In response, the California Restaurant Association and restaurant owner Mark Geragos each filed lawsuits seeking a court injunction to block the county from enforcing the ban on dining.

Superior Court Judge James Chalfant, in a 53-page opinion, said that “by failing to weigh the benefits of an outdoor dining restriction against its costs, the county acted arbitrarily and its decision lacks a rational relationship to a legitimate end.”

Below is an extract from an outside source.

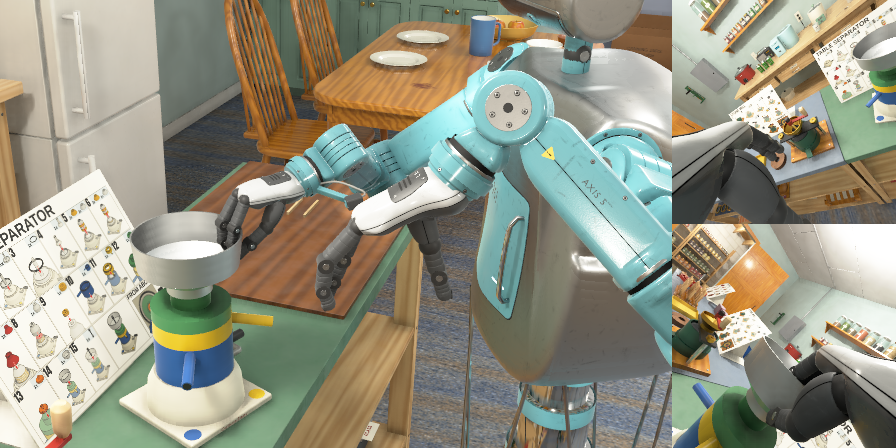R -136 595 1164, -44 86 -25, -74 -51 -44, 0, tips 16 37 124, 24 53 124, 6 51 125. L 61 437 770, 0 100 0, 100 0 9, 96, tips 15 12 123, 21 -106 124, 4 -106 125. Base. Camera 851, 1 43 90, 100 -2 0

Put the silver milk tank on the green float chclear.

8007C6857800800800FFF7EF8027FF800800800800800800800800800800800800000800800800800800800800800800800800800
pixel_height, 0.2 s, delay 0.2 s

“Plainly, the County established that the surge is legitimately concerning, particularly hospitalizations, ICU load, and deaths,” Chalfant wrote. “The principal question is: Does the action of closing outdoor restaurants have rational support in furthering the reduction of this risk?”

Defending the ban on outdoor dining, lawyers for the county argued that surging COVID-19 cases and hospitalizations necessitated the measures taken by the health department. They pointed out that the coronavirus spreads when people sit next to each other in close proximity without face coverings, eating and drinking, and projecting their voices toward one another.

Judge Chalfant agreed that the county showed increased COVID-19 cases are “burdening the health care system and action is necessary,” but said they only presented “generalized evidence” of an increased risk of transmitting the virus via outdoor dining.

The county’s argument “only weakly supports the closure of outdoor restaurant dining, because it ignores the outdoor nature of the activity, which the CDC (U.S. Centers for Disease Control and Prevention) says carries only a moderate risk, and less with mitigations,” Chalfant wrote.

“While the County had generalized evidence that outdoor dining necessarily means that diners will not wear masks while eating, and that not wearing masks in proximity to another increases the risk of COVID transmission, Petitioners had specific evidence that outdoor dining does not involve any significant COVID risk.”

Additionally, Chalfant noted that, “although not widely publicized, the evidence shows that the pandemic is not so overwhelming that the public should live in fear.”

“It is sadly true that large numbers of people have died from COVID: 282,000 in the United States, 19,876 in California, and 7,886 in the County. But the mortality rates have gone down as healthcare professionals have learned to treat the disease and the vulnerable groups are known.”

That being said, nothing in the restaurant group’s argument “undermines the County’s conclusion that the mortality from COVID is serious and that the Department must take action to protect those vulnerable and to avoid long-term effects for those who recover.”

But the county did not prove “any link between outdoor dining and COVID transmissions, hospitalizations, or mortality.”

The statewide lockdown order will remain in place until Dec. 27 at least. Should the county seek to reimpose its restrictions on outdoor dining, which will expire on Dec. 16, it will first have to conduct “an appropriate risk-benefit analysis.”

The judge said that the court cannot determine exactly what an appropriate analysis should include, but suggested that the county consider “the economic cost of closing 30,000 restaurants, the impact to restaurant owners and their employees and the psychological and emotional cost to a public tired of the pandemic and seeking some form of enjoyment in their lives.”

“The court cannot adequately balance the harms without the County’s performance of a risk-benefit analysis,” Chalfant wrote. “While the County clearly may take action to reduce COVID’s impact on hospital bed space and ICUs, it is not clear that the closure of restaurants may aid in reducing that stress to the system or that the benefits of doing so outweigh the costs.”